LATAM: Quick round-up

Latin American currencies have had a very mixed 2024 so far. The 12-month outright USD/ARS still trades close to 2000 versus the official rate of 827. The kerb or blue rate remains around 1170. The new Milei administration is backing down on some of its planned aggressive spending cuts – a move welcomed by the IMF, which has recently approved a $4.7bn disbursement under its $44bn loan programme. Visibility on the path of the Argentine peso is poor, and equally, there is very little liquidity in ARS FX hedging products.

Elsewhere, the Mexican peso is the only Latin currency to be up against the dollar on a total return basis. Investors are quite rightly at this very early stage, ignoring the threat of a new Trump administration, and are happy to pick up an 11% yield on a currency powered by loose fiscal and tight monetary policy. We doubt suggestions of an early Banxico cut (see above) have to do too much damage.

Elsewhere, USD/BRL realised volatility is exceptionally low.
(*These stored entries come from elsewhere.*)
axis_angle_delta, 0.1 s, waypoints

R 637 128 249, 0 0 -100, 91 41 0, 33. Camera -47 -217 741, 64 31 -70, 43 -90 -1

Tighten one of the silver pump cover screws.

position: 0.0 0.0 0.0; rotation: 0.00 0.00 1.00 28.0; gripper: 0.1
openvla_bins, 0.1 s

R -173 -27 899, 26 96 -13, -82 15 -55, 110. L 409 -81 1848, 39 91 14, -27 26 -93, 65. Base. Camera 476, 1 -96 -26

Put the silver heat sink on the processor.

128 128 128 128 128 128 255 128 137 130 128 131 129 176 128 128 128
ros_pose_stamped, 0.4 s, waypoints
The weak link here remains the fiscal side, where at some point the government might be forced to abandon its pledge of a primary fiscal balance at 0% of GDP this year. That is why we continue to favour BRL/MXN lower. And the worst performer in Latin America is the Chilean peso. We wonder whether the central bank will regret delivering its recent 100bp rate cut now that USD/CLP is back at 950. Recall that was the FX level that blew the central bank's plans off course last October.

Chris Turner

CEE: Turns bearish after rally

Monday's calendar is basically empty in the region, but the rest of the week will be busy. Tomorrow will see the release of a mix of industrial production and retail sales data in the Czech Republic, Hungary and Romania. On Wednesday, we will see a decision from the National Bank of Poland (NBP). In line with expectations, we expect rates to be unchanged. The reaction function has shifted since the country's elections in October from ultra-dovish to neutral. Therefore, the press conference on Thursday will be more interesting. On Thursday, the Czech National Bank (CNB) meets and we expect it will cut rates by 50bp, in line with market pricing, while surveys expect a 25bp cut. On Friday, January inflation in Hungary will be released, which is the first print in the region. The market expects it to fall from 5.5% to 4.3% year-on-year, safely below the central bank's forecast.
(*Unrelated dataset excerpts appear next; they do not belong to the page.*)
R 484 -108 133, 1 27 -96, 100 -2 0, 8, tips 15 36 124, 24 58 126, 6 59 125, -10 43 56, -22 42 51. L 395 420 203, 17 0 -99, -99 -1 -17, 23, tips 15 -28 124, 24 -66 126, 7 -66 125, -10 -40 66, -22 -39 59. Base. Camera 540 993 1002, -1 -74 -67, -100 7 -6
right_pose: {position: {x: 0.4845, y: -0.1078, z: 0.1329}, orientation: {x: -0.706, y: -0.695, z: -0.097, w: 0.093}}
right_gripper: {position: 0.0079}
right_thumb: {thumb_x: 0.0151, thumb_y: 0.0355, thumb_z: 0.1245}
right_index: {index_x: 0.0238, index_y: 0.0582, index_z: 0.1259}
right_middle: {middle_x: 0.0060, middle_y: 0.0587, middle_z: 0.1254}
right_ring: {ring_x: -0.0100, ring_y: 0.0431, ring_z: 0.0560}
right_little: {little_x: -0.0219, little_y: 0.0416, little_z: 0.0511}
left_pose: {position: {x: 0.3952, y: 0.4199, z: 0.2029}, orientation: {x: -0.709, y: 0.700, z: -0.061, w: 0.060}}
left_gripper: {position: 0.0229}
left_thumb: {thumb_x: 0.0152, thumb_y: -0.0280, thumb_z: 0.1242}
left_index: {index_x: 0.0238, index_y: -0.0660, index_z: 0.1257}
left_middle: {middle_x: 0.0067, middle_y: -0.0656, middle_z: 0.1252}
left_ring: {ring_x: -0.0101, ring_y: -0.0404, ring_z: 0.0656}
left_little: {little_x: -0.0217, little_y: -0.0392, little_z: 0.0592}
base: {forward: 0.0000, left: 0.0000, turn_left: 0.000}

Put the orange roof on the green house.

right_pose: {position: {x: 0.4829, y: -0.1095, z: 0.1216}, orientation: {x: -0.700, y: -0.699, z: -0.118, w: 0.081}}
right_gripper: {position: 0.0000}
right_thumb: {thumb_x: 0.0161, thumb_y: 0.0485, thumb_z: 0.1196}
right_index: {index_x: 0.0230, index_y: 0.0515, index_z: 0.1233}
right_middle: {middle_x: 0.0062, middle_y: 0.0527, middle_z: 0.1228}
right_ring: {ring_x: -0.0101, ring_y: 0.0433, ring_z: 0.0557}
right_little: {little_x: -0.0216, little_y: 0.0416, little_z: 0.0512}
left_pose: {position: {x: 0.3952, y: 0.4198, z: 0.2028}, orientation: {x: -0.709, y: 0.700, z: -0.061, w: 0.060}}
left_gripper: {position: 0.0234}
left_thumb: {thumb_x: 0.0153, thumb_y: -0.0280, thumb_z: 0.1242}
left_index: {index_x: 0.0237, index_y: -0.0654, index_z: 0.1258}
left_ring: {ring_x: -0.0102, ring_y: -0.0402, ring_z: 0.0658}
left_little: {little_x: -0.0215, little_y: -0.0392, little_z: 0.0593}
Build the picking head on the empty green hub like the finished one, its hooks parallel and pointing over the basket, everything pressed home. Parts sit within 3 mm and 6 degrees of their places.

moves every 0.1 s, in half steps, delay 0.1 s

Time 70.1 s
We are rather bearish for this week after last week's rally in the region. The main market focus will be on EUR/CZK, which broke above 24.90 on Friday. A weaker CZK may be a reason for the CNB to remain cautious and deliver only a 25bp rate cut. For now, rates suggest EUR/CZK should return to 24.90, but a stronger USD leaves the CZK exposed to further weakness as well as the region. PLN and HUF rallied a lot last week and probably too much, as we mentioned earlier. In addition, rates for now have not caught up with the movement in core rates after Friday's US jobs data. This leaves them exposed to weakness. We prefer PLN in this pair, which should be supported by stable NBP rates. HUF, on the other hand, should suffer further due to the more rate cuts pricing, especially after Friday's inflation print. Therefore, PLN/HUF could see some gains again after a few days' pause.